Computing Real Roots of Real Polynomials ... and now For Real!

TL;DR

This paper presents an efficient implementation of the ANewDsc algorithm for real root isolation of polynomials, demonstrating significant practical performance improvements over existing methods, especially for challenging clustered roots.

Contribution

The paper introduces a high-performance implementation of the ANewDsc algorithm integrated with RS root isolator, maintaining theoretical complexity while outperforming competitors in practice.

Findings

ANewDsc outperforms RS and other solvers on hard instances with clustered roots.

Implementation achieves significant speedups in practical benchmarks.
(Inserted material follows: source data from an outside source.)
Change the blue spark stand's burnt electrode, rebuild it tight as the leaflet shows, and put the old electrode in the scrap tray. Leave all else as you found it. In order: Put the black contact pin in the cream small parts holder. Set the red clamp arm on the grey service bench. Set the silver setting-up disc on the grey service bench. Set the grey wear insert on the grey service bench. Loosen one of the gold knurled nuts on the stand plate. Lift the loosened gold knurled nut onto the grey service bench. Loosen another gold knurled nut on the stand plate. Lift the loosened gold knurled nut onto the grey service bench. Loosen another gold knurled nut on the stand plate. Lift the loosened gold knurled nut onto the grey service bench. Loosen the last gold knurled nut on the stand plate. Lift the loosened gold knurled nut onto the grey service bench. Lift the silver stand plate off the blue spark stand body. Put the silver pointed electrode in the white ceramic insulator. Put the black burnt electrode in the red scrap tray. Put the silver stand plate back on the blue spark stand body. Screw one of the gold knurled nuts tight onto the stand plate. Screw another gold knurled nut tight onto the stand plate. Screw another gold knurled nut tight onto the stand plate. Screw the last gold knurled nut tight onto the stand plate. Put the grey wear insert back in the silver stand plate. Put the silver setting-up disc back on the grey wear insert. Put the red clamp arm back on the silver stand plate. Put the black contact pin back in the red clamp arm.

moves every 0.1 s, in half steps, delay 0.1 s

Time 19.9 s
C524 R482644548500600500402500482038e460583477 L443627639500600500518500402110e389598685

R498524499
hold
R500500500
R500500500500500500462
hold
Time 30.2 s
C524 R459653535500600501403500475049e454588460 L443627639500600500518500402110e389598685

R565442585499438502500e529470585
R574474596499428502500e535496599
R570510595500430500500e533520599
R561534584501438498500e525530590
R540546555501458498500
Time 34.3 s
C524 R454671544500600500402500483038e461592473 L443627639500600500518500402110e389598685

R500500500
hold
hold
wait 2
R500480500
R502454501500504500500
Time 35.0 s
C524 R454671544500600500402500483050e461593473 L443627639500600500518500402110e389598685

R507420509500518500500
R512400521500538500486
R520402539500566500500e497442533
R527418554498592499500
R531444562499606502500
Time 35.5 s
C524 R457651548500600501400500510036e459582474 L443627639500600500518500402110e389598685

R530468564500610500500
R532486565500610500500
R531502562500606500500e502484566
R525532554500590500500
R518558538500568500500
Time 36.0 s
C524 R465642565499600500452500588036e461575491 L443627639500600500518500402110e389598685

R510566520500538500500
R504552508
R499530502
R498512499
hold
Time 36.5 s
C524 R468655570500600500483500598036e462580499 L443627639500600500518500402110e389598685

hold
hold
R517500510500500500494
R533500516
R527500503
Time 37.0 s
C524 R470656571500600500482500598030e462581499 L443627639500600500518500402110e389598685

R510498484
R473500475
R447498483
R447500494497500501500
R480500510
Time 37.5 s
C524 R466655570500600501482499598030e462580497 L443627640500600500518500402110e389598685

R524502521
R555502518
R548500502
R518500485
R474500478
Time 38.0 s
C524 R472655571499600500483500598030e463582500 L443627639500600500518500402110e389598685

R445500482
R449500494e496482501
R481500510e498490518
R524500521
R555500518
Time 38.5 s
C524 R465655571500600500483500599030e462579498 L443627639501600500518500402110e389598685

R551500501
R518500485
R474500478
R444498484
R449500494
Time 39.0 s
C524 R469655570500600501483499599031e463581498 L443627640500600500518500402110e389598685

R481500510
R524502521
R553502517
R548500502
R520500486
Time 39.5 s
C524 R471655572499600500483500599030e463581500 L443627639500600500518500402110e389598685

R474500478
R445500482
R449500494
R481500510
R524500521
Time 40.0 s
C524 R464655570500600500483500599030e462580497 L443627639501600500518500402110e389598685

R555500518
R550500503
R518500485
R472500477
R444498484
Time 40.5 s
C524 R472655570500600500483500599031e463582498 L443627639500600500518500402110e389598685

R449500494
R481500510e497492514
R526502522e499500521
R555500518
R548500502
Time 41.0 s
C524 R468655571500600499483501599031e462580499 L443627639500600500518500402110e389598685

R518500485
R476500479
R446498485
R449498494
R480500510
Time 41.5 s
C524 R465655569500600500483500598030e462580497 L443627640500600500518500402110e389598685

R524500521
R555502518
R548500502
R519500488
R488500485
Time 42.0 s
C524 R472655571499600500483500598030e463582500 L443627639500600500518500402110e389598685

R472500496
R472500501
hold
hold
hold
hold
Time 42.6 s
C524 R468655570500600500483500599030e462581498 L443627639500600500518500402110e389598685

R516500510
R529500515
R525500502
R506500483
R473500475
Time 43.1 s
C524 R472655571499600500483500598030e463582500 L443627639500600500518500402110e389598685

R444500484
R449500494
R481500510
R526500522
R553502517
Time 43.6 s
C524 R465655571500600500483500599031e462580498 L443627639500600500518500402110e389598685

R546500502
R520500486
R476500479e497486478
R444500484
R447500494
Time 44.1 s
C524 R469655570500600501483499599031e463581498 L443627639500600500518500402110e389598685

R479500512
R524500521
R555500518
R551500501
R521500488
Theoretical complexity gains translate into real-world performance improvements.

Abstract

Very recent work introduces an asymptotically fast subdivision algorithm, denoted ANewDsc, for isolating the real roots of a univariate real polynomial. The method combines Descartes' Rule of Signs to test intervals for the existence of roots, Newton iteration to speed up convergence against clusters of roots, and approximate computation to decrease the required precision. It achieves record bounds on the worst-case complexity for the considered problem, matching the complexity of Pan's method for computing all complex roots and improving upon the complexity of other subdivision methods by several magnitudes. In the article at hand, we report on an implementation of ANewDsc on top of the RS root isolator. RS is a highly efficient realization of the classical Descartes method and currently serves as the default real root solver in Maple. We describe crucial design changes within ANewDsc and RS that led to a high-performance implementation without harming the theoretical complexity of the underlying algorithm. With an excerpt of our extensive collection of benchmarks, available online at http://anewdsc.mpi-inf.mpg.de/, we illustrate that the theoretical gain in performance of ANewDsc over other subdivision methods also transfers into practice. These experiments also show that our new implementation outperforms both RS and mature competitors by magnitudes for notoriously hard instances with clustered roots. For all other instances, we avoid almost any overhead by integrating additional optimizations and heuristics.